In an episode of “The 4-Hour Workweek” author Tim Ferriss’ podcast, Evan Goldberg, Seth Rogen’s creative partner behind hits like “Superbad” and “Pineapple Express,” told Ferriss that he’s become aware of how important it is to confidently reach out to people you admire.
Goldberg acknowledged that he’s in an advantageous position to make professional connections now that he’s established a successful career, but he mentioned how a connection who now works at Funny Or Die once approached him on the street and turned that conversation into a regular correspondence that works in both of their favours.
“Sometimes people just drop their guards and agree to sh– they shouldn’t,” Goldberg said, only half-jokingly.
One of the best ways to initiate a conversation with someone you admire — whether they’re in your industry or just someone with an interesting career — is through a cold email.
We’ve gathered our favourite tips on crafting emails that the busiest people will reply to, from Ferriss, Influencers founder and behavioural expert Jon Levy, and behavioural finance author Ramit Sethi.
Aim high, but be realistic.
In a 2014 podcast interview with Sethi, Ferriss suggested finding someone who may be famous but is currently out of the limelight, since their inbox (or their assistant's inbox) is likely less flooded with media requests.
He said that, for example, if you're a competitive swimmer looking for advice, you may not be able to reach Michael Phelps, but you have a shot at connecting with a less well-known Olympic medalist.
If you're being referred by someone in their inner circle, mention their name in the subject. Levy likes the subject line 'Quick Question' because it signals to the reader that they can open the email and remain on a path to a cleaner inbox by deciding very quickly whether they will respond or not.
Sethi said the best format to follow is introduce yourself, reach a commonality, and then ask a question. Whether you do this in a single line or short paragraph depends on the recipient.
You'll want to have them take a look at your message and be able to give an adequate response, even if it takes them 30 seconds on their smartphone. When Levy emails a high-demand person like a celebrity, he keeps his email down to one sentence that cuts out any trace of filler.
If he emails an executive, who makes decisions based on available information, he'll limit his message to three to five sentences and include some links they can click if they'd like to learn more about him and his organisation.
Sethi and Ferriss also said that the most important thing to remember is to be respectful of the power dynamic between you and your recipient. Don't resent them for their saturated schedule, and be grateful if their reply is even a few words long.
'I don't try to convince them of anything in my message,' Levy said. 'It's not, 'Oh, I think it would be really good to do this because of X, Y, and Z.'' Instead, it's ''This is what I do ... I think what you're doing is fascinating, and I'd like to sit down with you and talk about what you're up to.''
Sethi also made the point that it comes across as awkward if you set up a conversation as transactional, as if you'll help your recipient if they help you.
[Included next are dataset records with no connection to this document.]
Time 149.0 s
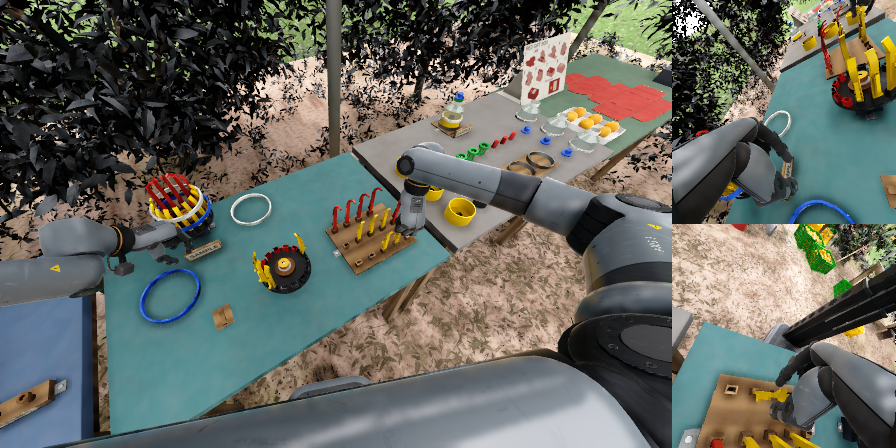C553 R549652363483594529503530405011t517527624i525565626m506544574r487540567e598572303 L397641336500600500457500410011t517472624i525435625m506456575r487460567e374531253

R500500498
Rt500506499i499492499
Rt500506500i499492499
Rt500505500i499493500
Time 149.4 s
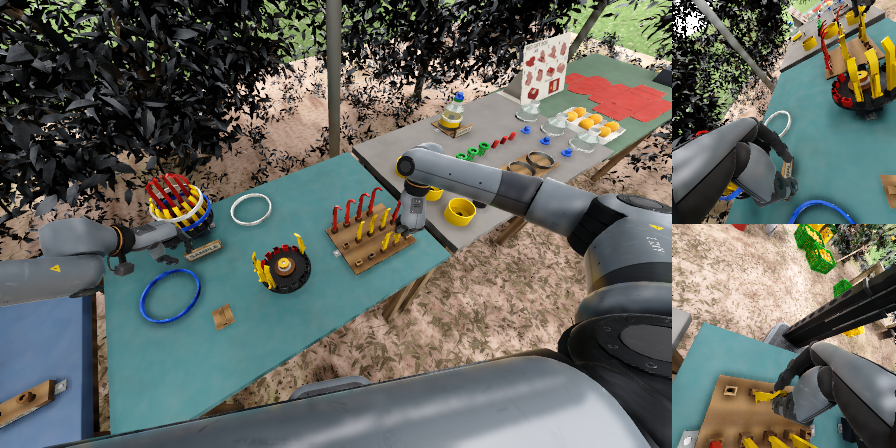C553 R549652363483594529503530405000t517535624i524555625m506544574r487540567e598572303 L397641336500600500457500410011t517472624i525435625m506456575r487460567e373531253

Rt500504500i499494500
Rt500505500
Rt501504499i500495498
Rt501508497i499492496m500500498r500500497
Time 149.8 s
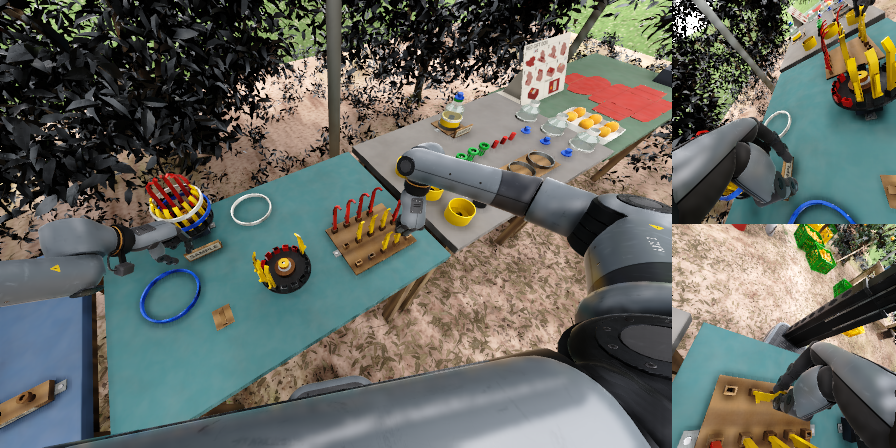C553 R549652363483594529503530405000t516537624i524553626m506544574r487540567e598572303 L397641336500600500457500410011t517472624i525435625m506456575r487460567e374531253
Make sure, however, to offer a clear next step, such as scheduling a phone call or grabbing a coffee, that they can respond to.
Sethi said that if you are lucky enough to interact with this person, it's essential that you reconnect with them in a natural way.
That means expressing genuine appreciation for their time. Don't, however, follow up a coffee meeting with a bulleted list of seven more questions or start a habit of bothering them with pointless emails because you feel like you need to stay in touch.
Sethi says that he's found that refined networking skills separate the mediocre from the truly successful, and that the best $US100 you can spend in a year will be on grabbing coffee with those who can help you advance your career.